Currently in the UAE, it is estimated that the vast majority of cases of prediabetes and about 35 per cent of cases of diabetes remain undiagnosed, representing lost opportunities to avoid the costs and complications of a largely preventable disease. If left uncontrolled, type 2 diabetes can lead to severe complications, such as heart and kidney disease, nerve damage, blindness and limb amputation. Medical costs due to diabetes and prediabetes in the UAE may rise to an annual $1.04 billion (Dh5.14 billion) by 2020, representing a 58 per cent increase from an estimated $657 million (Dh2.41 billion) in 2010, according to the report.

Worldwide, the prevalence of diabetes and prediabetes has increased dramatically over the past two decades on a parallel track with the global increase in obesity. More than 285 million people around the globe have diabetes. Without intervention that figure is expected to climb to 438 million people within 20 years.

Type 2 Diabetes

According to some estimates, the UAE’s type 2 diabetes rate is among the top five countries in the world. In the UAE, about 13 per cent of the population between 20 and 79 years of age has diabetes – more than double the global average of 6.4 per cent.

Being overweight or obese is one of the primary risk factors for type 2 diabetes. According to the World Health Organization, about 73 per cent of adult women and 66 per cent of men in the UAE weigh more than recommended by physicians, placing the country in the top five worldwide in terms of what clinicians consider “obesity.”

“The epidemic of type 2 diabetes and its warning sign, prediabetes, are sweeping across the globe imposing severe health consequences and straining the financial resources of health care systems everywhere,” said Mr. Stevens. “As an innovative and technologically advanced country, the UAE is well positioned to make diabetes prevention a top priority and serve as an example to other countries in the region, and around the world.”

Controlling diabetes

- Screening and Diagnosis: There is an opportunity to reduce the number of people who would develop prediabetes or diabetes by offering straightforward screening tests to people with known risk factors (overweight, inactivity, hypertension, abnormal blood lipid levels, cardiovascular disease, family history and belonging to a high-risk ethnic population). This is an important first step toward health, building on the important initiatives now taking place in some emirates.

- Intervention and Prevention: Enabling and encouraging people to make better lifestyle decisions about diet and exercise directly address the principal risk factors of obesity and inactivity. Intervention studies of people with prediabetes in China, Finland, India, Sweden and the United States have uniformly shown reductions in the progression to type 2 diabetes.

- Disease Management and Control: People with type 2 diabetes who actively manage their condition can more readily avoid the devastating complications related to the disease.
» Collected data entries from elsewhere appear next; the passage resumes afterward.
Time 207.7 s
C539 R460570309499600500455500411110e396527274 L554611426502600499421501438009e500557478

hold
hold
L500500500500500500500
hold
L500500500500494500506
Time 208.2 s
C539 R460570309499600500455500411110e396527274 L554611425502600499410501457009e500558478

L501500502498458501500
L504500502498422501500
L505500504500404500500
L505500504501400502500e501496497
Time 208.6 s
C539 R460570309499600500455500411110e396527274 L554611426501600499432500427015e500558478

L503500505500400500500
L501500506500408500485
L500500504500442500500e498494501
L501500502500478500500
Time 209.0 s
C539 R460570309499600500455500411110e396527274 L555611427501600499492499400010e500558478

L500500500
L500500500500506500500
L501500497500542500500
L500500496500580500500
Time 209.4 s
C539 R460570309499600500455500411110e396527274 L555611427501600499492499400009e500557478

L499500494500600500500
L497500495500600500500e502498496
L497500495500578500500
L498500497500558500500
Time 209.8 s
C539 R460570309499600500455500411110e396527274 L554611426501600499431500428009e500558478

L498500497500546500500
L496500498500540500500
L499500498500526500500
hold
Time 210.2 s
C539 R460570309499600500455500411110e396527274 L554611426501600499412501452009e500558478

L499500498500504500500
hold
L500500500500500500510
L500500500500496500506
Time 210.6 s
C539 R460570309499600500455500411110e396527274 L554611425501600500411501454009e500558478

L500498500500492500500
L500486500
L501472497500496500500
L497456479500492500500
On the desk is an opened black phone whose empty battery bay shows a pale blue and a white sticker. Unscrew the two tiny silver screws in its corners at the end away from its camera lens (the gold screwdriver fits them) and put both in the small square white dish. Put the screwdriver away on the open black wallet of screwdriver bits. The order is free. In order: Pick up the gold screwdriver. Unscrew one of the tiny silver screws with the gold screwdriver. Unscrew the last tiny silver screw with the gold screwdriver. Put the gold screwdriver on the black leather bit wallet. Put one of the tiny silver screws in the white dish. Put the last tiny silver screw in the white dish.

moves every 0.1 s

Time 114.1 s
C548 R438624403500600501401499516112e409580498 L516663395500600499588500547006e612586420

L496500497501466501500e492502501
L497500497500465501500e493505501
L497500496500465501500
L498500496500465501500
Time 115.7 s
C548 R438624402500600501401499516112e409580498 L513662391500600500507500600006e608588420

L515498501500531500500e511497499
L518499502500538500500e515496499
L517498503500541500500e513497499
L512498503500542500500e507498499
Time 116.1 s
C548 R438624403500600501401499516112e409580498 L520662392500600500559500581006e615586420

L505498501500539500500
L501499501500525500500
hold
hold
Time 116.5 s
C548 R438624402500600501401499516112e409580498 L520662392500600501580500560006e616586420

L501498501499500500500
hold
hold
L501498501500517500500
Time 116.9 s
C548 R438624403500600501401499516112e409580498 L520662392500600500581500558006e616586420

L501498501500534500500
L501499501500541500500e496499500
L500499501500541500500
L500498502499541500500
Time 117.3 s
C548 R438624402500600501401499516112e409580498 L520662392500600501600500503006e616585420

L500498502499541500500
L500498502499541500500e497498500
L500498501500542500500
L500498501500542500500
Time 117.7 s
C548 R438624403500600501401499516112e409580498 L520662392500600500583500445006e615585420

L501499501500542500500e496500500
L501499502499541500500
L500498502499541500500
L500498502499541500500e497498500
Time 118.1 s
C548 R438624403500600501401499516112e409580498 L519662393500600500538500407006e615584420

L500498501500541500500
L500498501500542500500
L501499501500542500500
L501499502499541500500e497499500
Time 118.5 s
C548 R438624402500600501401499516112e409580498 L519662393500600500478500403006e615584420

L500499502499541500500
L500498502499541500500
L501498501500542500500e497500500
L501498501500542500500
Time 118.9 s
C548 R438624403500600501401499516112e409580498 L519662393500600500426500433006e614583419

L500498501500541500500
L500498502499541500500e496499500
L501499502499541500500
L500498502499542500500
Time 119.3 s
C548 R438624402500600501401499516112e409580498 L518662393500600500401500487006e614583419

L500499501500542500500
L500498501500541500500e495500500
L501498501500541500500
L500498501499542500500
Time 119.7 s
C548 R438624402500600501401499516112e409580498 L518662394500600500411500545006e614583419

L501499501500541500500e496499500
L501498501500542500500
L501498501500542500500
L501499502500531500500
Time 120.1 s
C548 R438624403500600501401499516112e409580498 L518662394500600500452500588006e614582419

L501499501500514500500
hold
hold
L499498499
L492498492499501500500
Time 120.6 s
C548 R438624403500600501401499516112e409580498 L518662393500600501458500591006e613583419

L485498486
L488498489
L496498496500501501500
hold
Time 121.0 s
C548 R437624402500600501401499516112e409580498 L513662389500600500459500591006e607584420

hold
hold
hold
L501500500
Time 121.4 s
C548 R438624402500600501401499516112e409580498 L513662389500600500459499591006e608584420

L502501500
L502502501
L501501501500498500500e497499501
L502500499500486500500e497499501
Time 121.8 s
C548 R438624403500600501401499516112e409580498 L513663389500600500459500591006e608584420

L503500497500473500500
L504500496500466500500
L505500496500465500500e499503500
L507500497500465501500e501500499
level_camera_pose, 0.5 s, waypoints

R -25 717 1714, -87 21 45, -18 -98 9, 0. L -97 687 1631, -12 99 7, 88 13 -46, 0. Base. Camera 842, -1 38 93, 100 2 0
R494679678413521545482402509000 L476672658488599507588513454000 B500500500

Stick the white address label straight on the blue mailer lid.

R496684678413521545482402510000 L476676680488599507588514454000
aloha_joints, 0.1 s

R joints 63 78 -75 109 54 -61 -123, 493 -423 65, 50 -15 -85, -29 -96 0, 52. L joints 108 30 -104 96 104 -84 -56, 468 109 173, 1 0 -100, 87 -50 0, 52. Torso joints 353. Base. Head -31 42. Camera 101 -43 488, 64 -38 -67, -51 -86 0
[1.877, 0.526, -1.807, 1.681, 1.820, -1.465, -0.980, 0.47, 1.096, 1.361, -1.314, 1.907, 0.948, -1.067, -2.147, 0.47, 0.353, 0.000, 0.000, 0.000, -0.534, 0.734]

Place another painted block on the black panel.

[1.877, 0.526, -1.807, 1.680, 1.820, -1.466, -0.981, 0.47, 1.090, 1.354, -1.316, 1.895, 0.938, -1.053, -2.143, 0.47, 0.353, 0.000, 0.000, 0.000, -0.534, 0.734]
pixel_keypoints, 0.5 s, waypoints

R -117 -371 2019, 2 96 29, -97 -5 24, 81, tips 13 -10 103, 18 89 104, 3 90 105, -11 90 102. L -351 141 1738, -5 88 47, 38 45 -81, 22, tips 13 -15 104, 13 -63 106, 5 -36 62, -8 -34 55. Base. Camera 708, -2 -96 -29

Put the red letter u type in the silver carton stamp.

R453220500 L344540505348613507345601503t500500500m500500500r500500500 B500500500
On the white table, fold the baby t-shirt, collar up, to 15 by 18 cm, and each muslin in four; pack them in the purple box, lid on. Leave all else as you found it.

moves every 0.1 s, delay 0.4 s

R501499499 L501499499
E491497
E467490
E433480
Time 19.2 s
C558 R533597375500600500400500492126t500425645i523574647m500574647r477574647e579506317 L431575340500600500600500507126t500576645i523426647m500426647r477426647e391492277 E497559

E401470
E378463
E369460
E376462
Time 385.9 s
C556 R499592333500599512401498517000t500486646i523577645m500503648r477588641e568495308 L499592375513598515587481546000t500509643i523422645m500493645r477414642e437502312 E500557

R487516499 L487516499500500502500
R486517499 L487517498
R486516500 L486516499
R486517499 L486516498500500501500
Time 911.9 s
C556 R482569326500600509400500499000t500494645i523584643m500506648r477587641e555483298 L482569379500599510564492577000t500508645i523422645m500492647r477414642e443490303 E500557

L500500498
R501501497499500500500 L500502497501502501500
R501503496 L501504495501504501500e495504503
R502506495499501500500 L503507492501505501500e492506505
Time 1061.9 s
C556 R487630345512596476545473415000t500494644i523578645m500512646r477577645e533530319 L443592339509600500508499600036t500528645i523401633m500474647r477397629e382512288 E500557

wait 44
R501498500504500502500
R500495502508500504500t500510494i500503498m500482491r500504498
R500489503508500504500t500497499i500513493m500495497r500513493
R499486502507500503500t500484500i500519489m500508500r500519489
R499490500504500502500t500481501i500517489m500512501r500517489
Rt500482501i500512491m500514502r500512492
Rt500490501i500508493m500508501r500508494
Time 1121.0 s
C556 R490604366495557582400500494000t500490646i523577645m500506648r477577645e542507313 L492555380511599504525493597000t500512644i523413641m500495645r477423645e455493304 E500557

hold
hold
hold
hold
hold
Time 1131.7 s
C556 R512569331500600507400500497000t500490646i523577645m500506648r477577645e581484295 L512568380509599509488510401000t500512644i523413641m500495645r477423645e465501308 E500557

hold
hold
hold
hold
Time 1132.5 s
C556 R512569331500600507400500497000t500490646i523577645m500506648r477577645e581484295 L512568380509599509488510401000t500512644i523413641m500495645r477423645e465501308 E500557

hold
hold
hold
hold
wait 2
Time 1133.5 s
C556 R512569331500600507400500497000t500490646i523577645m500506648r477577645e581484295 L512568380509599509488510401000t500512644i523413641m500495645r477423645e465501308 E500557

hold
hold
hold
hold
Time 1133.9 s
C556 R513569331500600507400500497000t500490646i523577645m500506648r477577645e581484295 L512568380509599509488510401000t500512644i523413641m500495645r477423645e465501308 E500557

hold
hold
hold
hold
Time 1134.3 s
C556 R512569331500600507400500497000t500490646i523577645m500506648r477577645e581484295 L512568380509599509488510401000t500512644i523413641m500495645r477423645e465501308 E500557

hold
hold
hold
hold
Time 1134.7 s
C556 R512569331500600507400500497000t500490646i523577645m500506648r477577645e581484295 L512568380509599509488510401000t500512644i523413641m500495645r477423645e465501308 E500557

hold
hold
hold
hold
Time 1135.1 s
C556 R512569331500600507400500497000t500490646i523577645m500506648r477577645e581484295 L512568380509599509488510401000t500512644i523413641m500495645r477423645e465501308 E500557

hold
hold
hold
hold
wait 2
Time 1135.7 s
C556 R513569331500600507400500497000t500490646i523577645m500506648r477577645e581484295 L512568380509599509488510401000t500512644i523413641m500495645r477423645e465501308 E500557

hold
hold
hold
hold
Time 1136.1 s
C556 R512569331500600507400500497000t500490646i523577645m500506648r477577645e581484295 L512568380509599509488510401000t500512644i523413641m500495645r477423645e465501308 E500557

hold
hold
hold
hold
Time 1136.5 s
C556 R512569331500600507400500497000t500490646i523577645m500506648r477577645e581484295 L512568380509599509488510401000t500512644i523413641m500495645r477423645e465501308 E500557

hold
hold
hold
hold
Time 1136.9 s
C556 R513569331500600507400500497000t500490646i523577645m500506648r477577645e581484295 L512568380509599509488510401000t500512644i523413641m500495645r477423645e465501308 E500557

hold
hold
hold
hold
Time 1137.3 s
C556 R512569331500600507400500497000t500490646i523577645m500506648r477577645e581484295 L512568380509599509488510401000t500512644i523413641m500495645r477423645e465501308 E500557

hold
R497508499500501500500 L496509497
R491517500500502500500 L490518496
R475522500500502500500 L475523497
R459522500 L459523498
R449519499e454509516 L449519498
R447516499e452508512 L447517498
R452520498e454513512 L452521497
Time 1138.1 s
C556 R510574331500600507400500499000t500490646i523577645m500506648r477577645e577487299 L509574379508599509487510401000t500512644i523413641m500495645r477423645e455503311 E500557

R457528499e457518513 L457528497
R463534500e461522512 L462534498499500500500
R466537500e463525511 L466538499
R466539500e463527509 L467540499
This entails careful monitoring of blood sugar levels, taking any prescribed medications as instructed, maintaining weight loss, and increasing the use of self-care measures such as daily foot inspection, and regular eye and dental examinations.

The best hope of turning the tide on the evolving diabetes crisis in the UAE is by establishing community-based initiatives in collaboration with government public health agencies, nonprofit organizations and the private sector that can help to build public awareness about diabetes and its risk factors and modernize health care systems’ ability to use sophisticated data analytics, new technology, and innovative care models that engage consumers in new ways.